Yet another ping problem with Virtual IPs

rebi

Hi,

I have a strange problem when pinging my Virtual IPs ... basically, if I ping one of them, it works ok but then if I ping another one it doesn't work the first few pings and then starts working ... and vice versa, if I ping afterwards the first one again it doesn't work the first few pings and then starts working.

My setup is as follows:

virtualized server - pfSense (latest version) is a VM
one network connection with bunch of real IPs

pfSense has that connection with the main IP set up as WAN
The rest of the IPs are set up as Virtual IPs of type "IP alias"
pfSense LAN is an internal network (192.168.xxx.xxx) between the VMs.
One of the VMs serves as reverse proxy to some of the VMs on the internal network. Since each such service is assigned a different real IP, all of used IPs are configured as 1:1 NAT to the reverse proxy VM.

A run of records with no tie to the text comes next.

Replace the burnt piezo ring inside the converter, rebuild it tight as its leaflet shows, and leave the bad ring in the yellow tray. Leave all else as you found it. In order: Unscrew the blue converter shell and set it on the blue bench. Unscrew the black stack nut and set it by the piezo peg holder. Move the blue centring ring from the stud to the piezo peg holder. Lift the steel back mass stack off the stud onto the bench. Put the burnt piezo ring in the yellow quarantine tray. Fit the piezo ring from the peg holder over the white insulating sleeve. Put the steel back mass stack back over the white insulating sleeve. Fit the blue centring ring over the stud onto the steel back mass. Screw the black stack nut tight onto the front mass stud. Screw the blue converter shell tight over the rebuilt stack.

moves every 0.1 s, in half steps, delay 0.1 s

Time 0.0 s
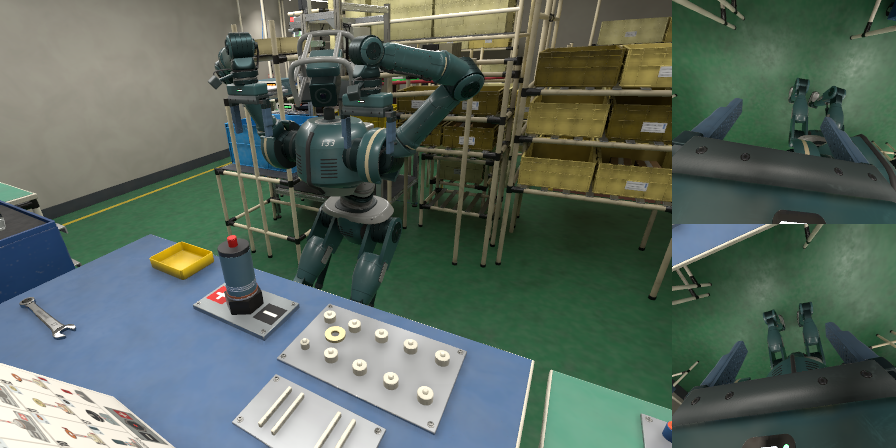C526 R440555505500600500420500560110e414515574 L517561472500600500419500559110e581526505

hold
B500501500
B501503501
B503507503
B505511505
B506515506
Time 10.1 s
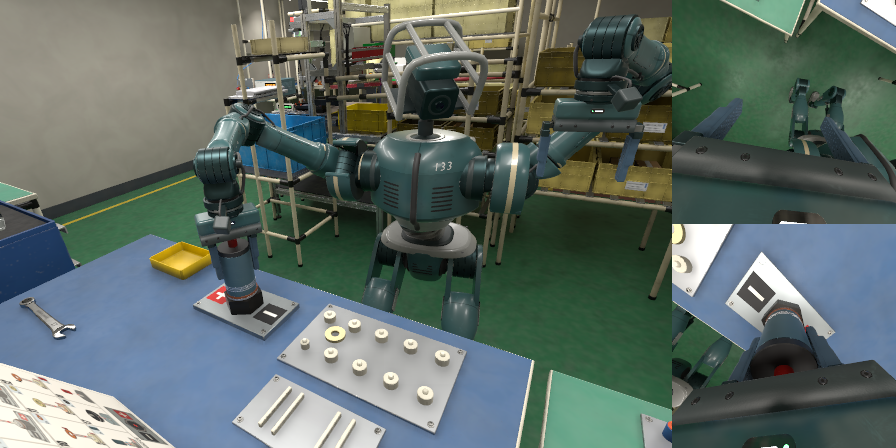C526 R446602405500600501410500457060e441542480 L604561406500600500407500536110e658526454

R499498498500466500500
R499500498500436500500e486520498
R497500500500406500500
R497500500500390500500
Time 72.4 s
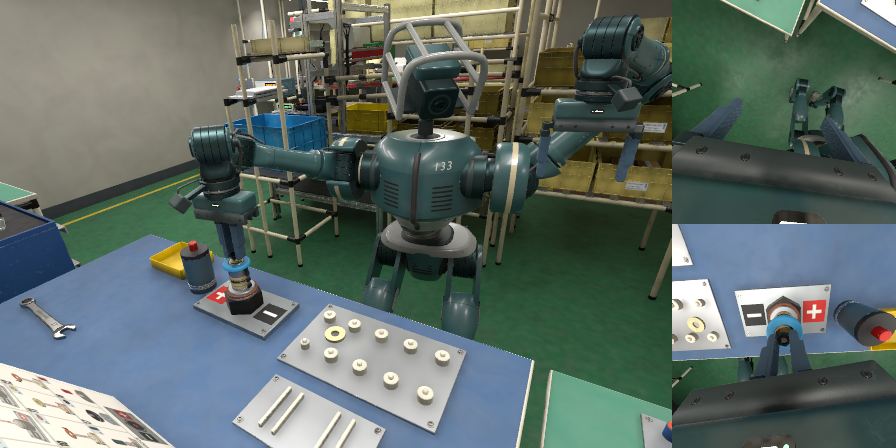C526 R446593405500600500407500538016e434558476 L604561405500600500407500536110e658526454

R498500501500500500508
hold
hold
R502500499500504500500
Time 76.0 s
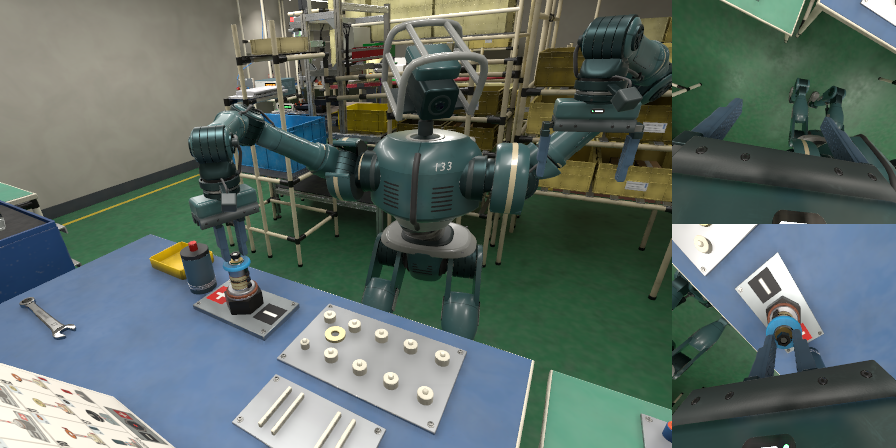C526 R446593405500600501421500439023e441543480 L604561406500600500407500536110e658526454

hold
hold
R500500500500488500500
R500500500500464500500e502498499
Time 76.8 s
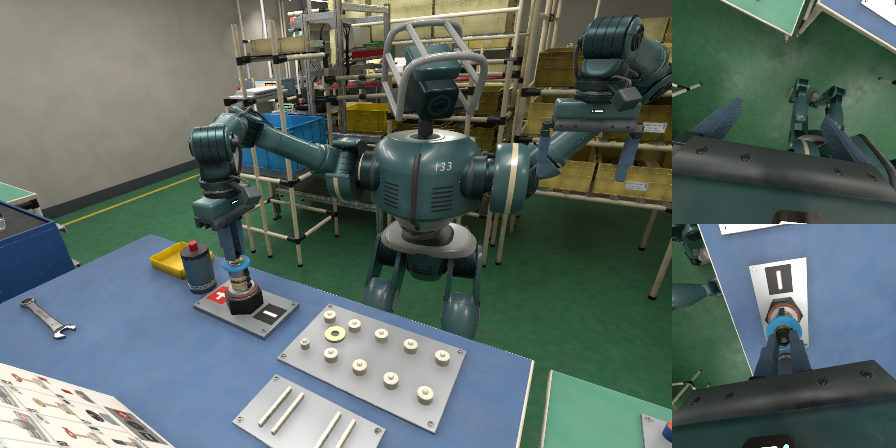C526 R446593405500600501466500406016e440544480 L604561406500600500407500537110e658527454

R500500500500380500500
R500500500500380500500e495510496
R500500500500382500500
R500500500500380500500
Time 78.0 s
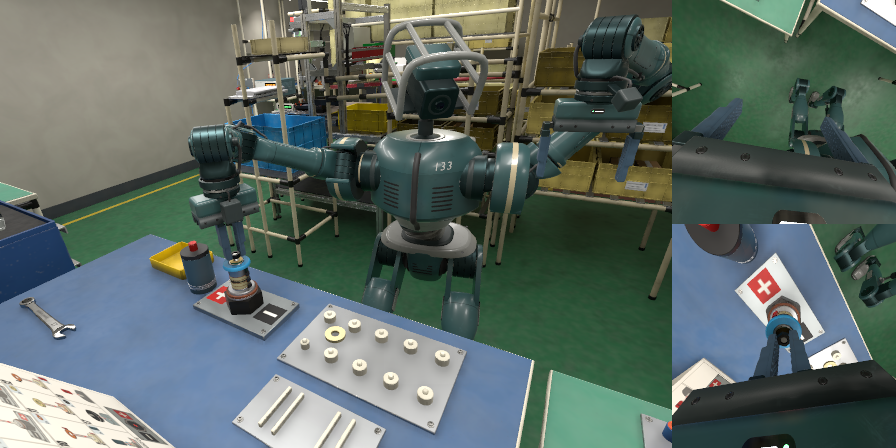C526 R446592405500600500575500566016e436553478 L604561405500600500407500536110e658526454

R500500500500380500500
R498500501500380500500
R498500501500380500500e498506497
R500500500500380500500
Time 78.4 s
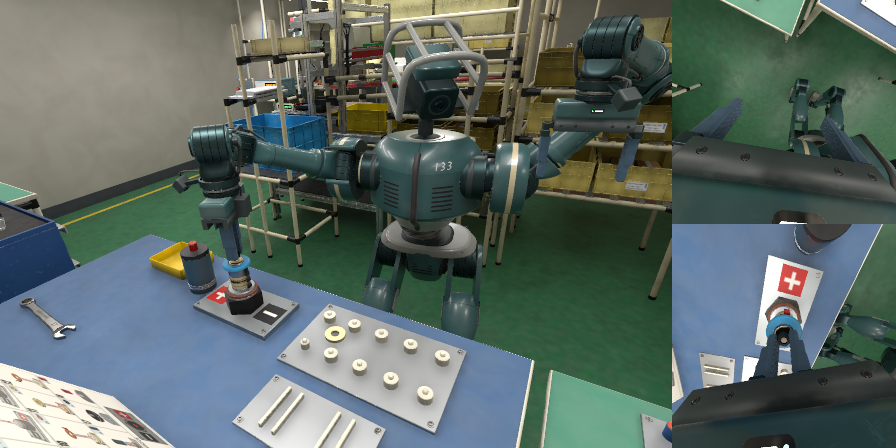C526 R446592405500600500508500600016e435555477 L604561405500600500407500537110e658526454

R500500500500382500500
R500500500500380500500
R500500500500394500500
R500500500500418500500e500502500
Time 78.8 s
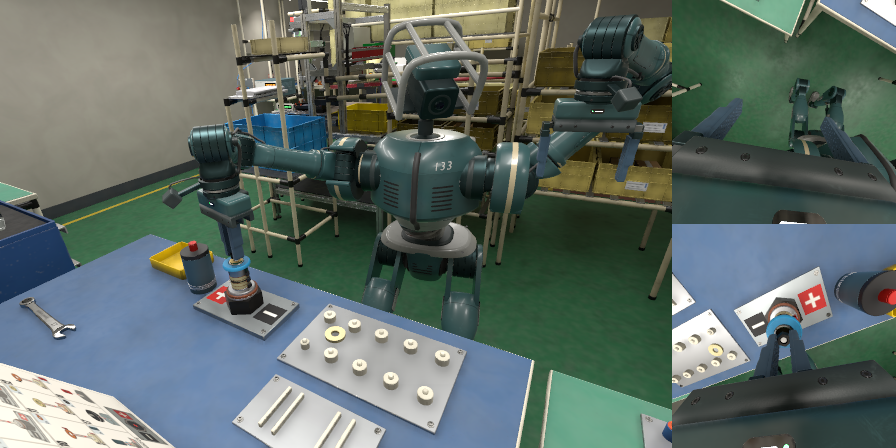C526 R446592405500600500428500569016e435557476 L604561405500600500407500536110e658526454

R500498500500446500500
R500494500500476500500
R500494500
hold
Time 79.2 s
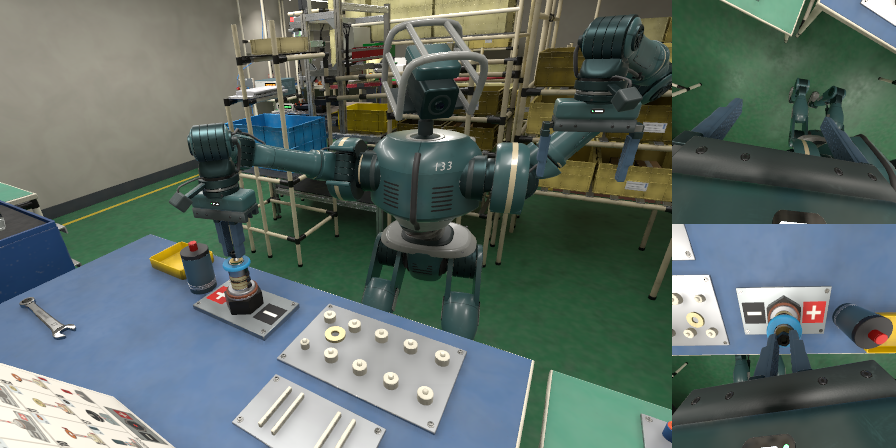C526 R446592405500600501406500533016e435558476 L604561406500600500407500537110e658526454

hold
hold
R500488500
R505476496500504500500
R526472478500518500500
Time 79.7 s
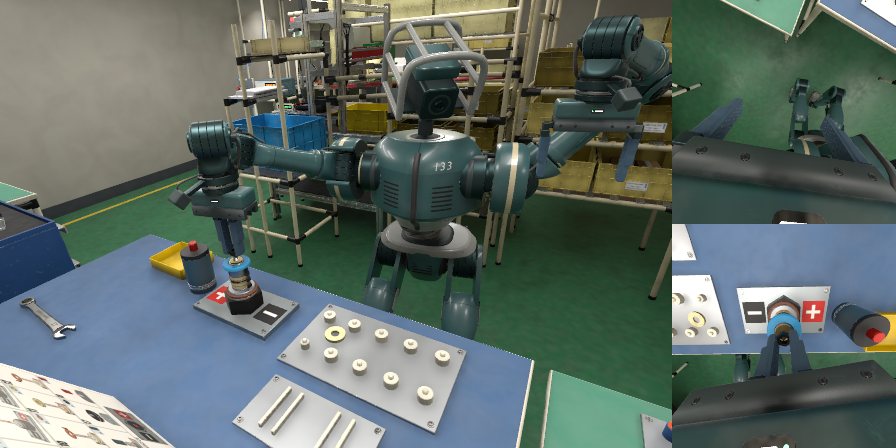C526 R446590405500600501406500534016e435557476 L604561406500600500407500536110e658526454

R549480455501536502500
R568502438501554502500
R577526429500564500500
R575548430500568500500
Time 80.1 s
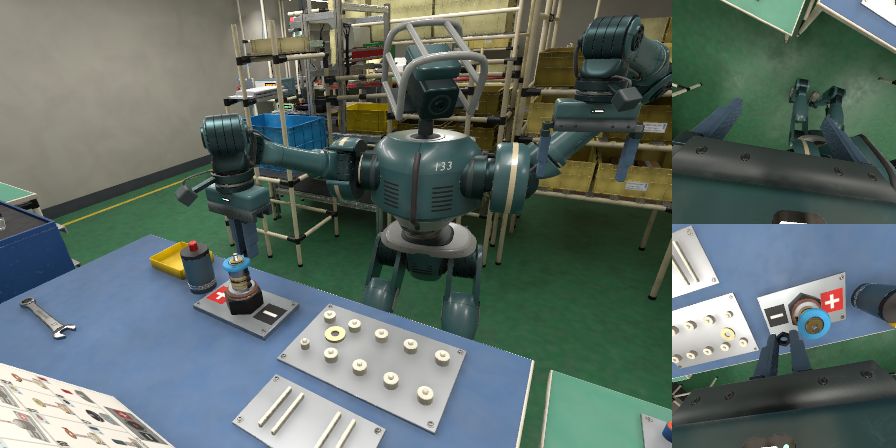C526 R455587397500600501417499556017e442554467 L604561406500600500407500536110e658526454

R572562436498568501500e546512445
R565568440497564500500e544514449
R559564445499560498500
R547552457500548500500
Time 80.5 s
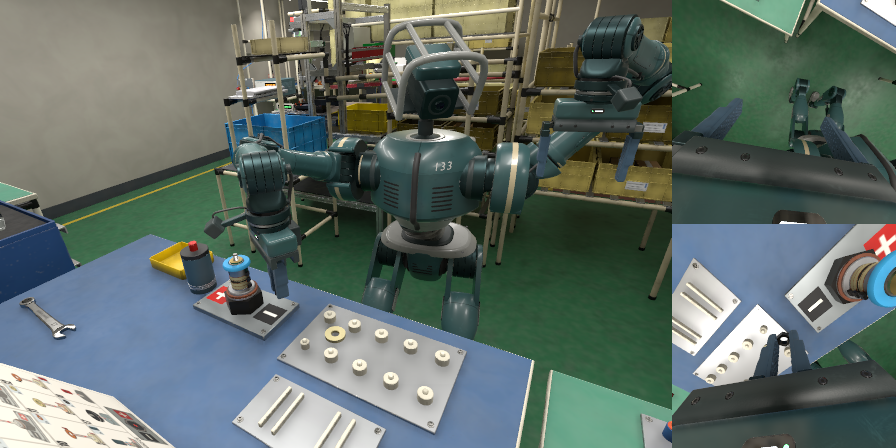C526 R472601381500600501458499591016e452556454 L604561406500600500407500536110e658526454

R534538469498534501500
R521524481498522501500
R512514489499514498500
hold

Everything works as expected and had been working for any of the services we have!
However, when I create an ICMP rule on the WAN to allow ICMP echo requests ("out of courtesy"), I observe the behaviour above.

Do you have any clue about this strange intermittent ping behaviour?

Thank you in advance!

Derelict

Need to see a packet capture illustrating this behavior. Probably something weird with the virtual infrastructure. Based on the information given there's no way to know if it's a WAN-side or LAN-side problem.

rebi

I will try to capture something more useful ... but from what I've tried:

on the reverse proxy side, iptraf-ng does not say anything while pings fail
on the pfSense side though, if I record the traffic (package capture), I simply have "No response seen to ICMP request" packets when having a look with wireshark

Edit: While searching for the problem, I've found another person with a similar problem in the french forum: https://forum.netgate.com/topic/63030/probl%C3%A8me-ping-simultan%C3%A9-sur-2-virtual-ip

Derelict

That isn't telling us much. We need to see packet captures on the inside and the outside interfaces and we need to know exactly what you are testing and what interface we're looking at. Start at the WAN. Do you see the pings arrive? Is there a response? Who is ARPing for whom? Be sure you do exactly what it takes to duplicate the issue.

Then do the same thing but capture on the inside. Is that NAT happening? Are the pings being sent? Is there a response? Who is ARPing for whom?

Does it work if you eliminate the 1:1 NAT and pass the pings to the pre-NAT address on the WAN?

stephenw10

I would ignore that other thread. That's a very old pfSense version running in a very old ESXi version. Any problems they might have been hitting back then are unlikely to apply now.

If you pcap on the pfSense LAN interfaces and see the ping requests being forwarded to the correct internal IP and MAC then check on that VM to see if they are actually arriving there.

Steve

rebi

Blimey! Case got quite weird ... but seems like nothing related to pfSense :)

Of course, I had tried this first from two machines but they were my laptop and another desktop machine at home (HPs if that matters) ... so, after I spent quite some time looking at packets without any clues, while trying to capture yet another one, I run the ping from a server console (data center) that was handily open and it worked ok. That's how I got suspicious ... then ping from the router itself (my home) was ok, ping from a windows server (office network) was ok, ping from a colleague's laptop (his home) was NOT ok. Today I asked the same colleague to do the same test from his laptop in the office network ... it was ok :) So, after talking with him I figured out we used different models same vendor routers at home (mine is using vendor's firmware, his is openwrt-based if that matters) as well as places where I tested and it worked, routers were pfSense and Mikrotik (and probably Cisco in the data center).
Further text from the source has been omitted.